An interesting recent trend, enabled by the ubiquitous availability of mobile devices, is that regular citizens report events which news providers then disseminate, e.g., CNN iReport. Often such news are captured in places with very weak network infrastructures and it is imperative that a citizen journalist can quickly and reliably upload videos in the face of slow, unstable, and intermittent Internet access. We envision that some middleboxes are deployed to collect these videos over energy-efficient short-range wireless networks. Multiple videos may need to be prioritized, and then optimally transcoded and scheduled. In this study we introduce an adaptive middlebox design, called NEWSMAN, to support citizen journalists. NEWSMAN jointly considers two aspects under varying network conditions: (i) choosing the optimal transcoding parameters, and (ii) determining the uploading schedule for news videos. We design, implement, and evaluate an efficient scheduling algorithm to maximize a user-specified objective function. We conduct a series of experiments using trace-driven simulations, which confirm that our approach is practical and performs well. For instance, NEWSMAN outperforms the existing algorithms (i) by 12 times in terms of system utility (i.e., sum of utilities of all uploaded videos), and (ii) by 4 times in terms of the number of videos uploaded before their deadline. This work results in the following publication.
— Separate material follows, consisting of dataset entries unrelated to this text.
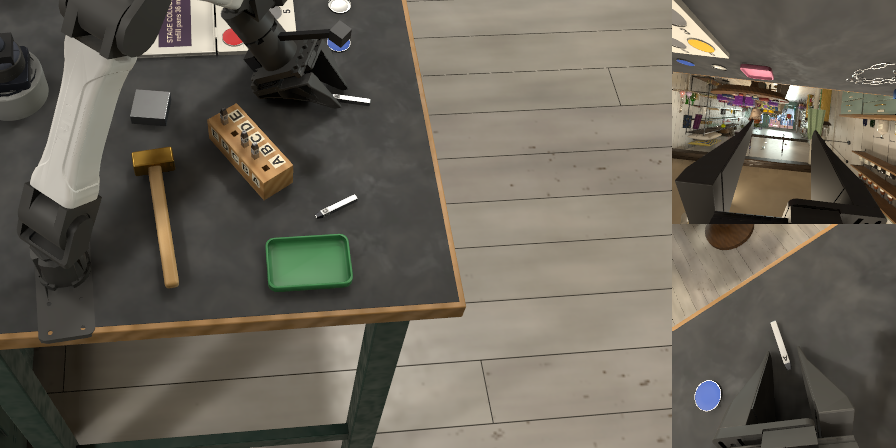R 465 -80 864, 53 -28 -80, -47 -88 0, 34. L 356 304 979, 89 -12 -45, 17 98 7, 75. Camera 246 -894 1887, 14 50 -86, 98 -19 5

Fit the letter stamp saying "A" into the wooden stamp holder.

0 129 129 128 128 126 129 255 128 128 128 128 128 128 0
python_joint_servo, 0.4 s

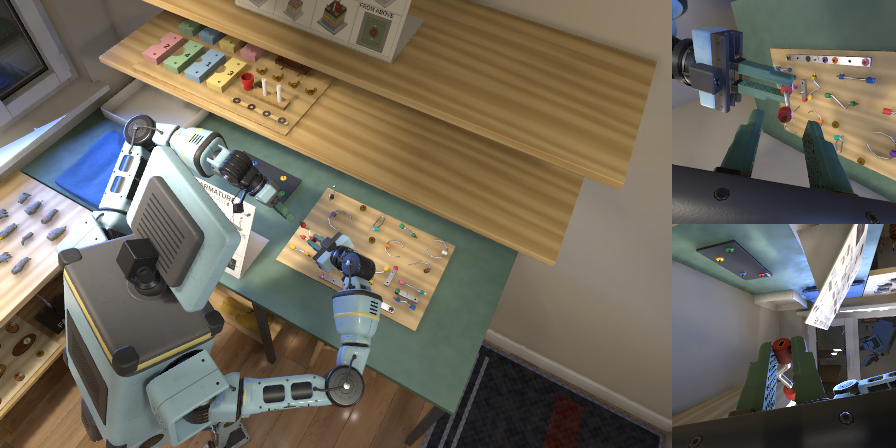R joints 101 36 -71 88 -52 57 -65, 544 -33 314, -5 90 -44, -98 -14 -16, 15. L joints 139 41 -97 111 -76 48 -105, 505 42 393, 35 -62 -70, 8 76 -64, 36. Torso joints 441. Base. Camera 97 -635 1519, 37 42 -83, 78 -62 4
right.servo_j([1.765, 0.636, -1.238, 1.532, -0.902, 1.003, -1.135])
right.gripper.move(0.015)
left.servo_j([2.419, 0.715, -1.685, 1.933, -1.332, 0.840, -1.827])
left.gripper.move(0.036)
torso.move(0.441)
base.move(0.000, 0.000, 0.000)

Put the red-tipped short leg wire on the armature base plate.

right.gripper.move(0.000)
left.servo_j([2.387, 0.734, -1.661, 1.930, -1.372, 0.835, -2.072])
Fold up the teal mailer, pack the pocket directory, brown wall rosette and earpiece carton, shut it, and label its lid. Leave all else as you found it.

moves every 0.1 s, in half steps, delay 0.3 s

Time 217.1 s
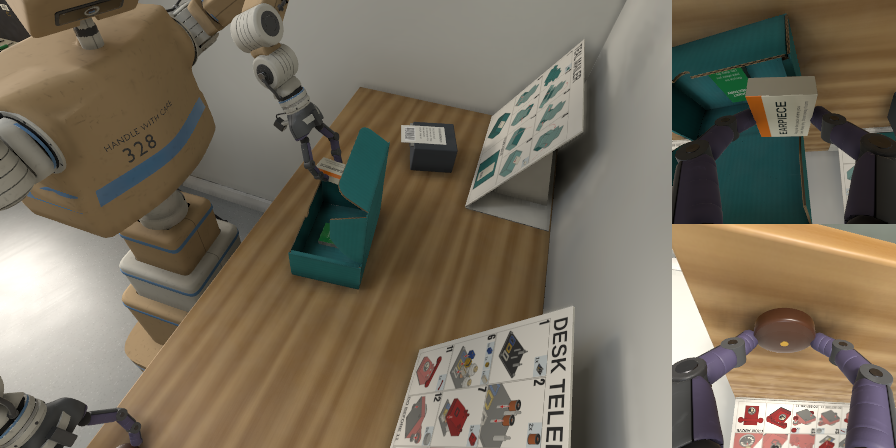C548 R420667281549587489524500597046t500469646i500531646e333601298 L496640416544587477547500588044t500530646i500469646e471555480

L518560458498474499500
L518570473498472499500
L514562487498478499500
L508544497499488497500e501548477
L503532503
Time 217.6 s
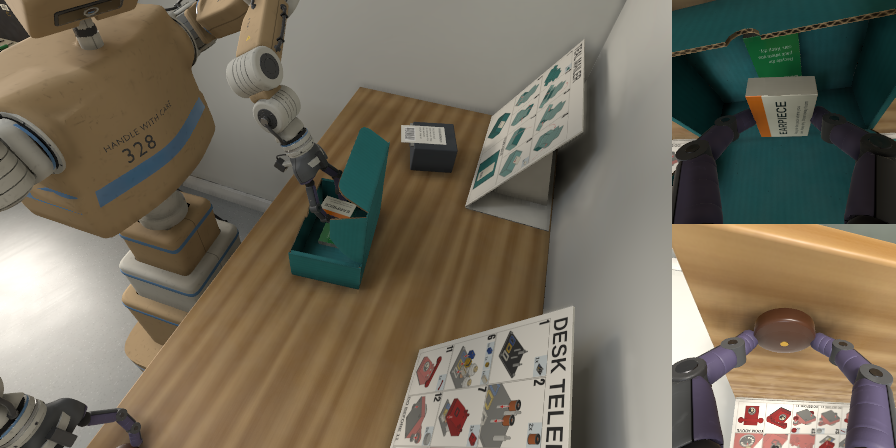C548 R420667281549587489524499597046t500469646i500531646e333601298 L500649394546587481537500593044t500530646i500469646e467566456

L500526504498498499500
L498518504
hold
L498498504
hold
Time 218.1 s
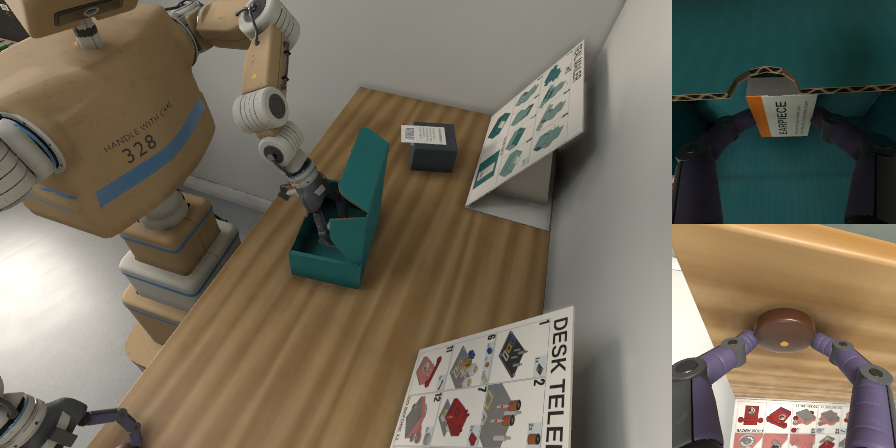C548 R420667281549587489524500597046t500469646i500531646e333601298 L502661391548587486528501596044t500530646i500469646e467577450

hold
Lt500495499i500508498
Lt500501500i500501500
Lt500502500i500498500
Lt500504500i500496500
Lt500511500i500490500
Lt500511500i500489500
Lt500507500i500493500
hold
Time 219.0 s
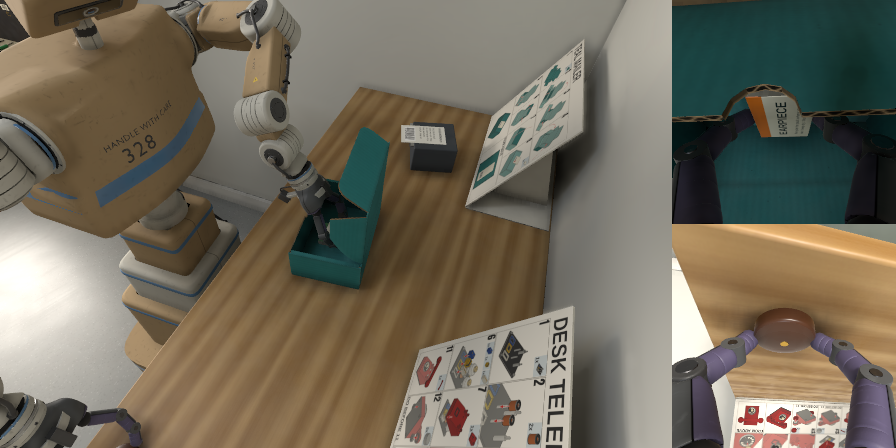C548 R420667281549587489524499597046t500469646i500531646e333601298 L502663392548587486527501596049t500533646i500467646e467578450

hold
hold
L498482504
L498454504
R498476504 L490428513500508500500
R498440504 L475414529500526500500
  1. Rajiv Ratn Shah, Mohamed Hefeeda, Roger Zimmermann, Khaled Harras, Cheng-Hsin Hsu, Yi Yu, "NEWSMAN: Uploading Videos over Adaptive Middleboxes to News Servers In Weak Network Infrastructures," In Springer Multimedia Modeling, (pages 100-113). Miami, Florida, USA, 2016.

SMS-based FAQ Retrieval

We provide solution for SMS and FAQs matching in Malayalam, Hindi and English laguages. In order to perform a matching between SMS queries and FAQ database, we introduce enhanced similarity score, proximity score, enhanced length score and an answer matching system. We introduce the stemming of terms and consider the effects of joining adjacent terms in SMS query and FAQ to improve the similarity score. We propose a novel method to normalize FAQ and SMS tokens to improve the accuracy for Hindi language. Moreover, we suggest a few character substitutions to handle error in the SMS query. We demonstrate the effectiveness of our approach by considering many real-life FAQ-datasets provided by FIRE from a number of different domains such as Health, Telecom, Insurance and Railway booking. Experimental results confirm that our solution for the SMS-based FAQ Retrieval monolingual task is very encouraging and among the top submissions which performed very well for English, Hindi and Malayalam. The Mean Reciprocal Rank (MRR) scores for our approach are 0.971, 0.973 and 0.761 respectively for English, Hindi and Malayalam SMS-based FAQ Retrieval monolingual task in FIRE 2012. Furthermore, our solution topped the task for Hindi language with MRR score equal to 0.971 in FIRE 2013. Our approach performs very well for English language as well in FIRE 2013 despite transcripts of the speech queries are included in test dataset along with the normal SMS queries. This work results in the following publications.

  1. Anwar Shaikh, Rajiv Ratn Shah, and Rahis Shaikh. "SMS based FAQ Retrieval for Hindi, English and Malayalam," In Forum for Information Retrieval and Evaluation, pages 9-16. ACM, New Delhi, India, 2013. Download here.
  2. Anwar Shaikh, Mukul Jain, Mukul Rawat, Rajiv Ratn Shah, and Manoj Kumar "Improving Accuracy of SMS Based FAQ Retrieval System," In Multilingual Information Access in South Asian Languages , pages 142-156. Springer Berlin Heidelberg, 2013. Download here.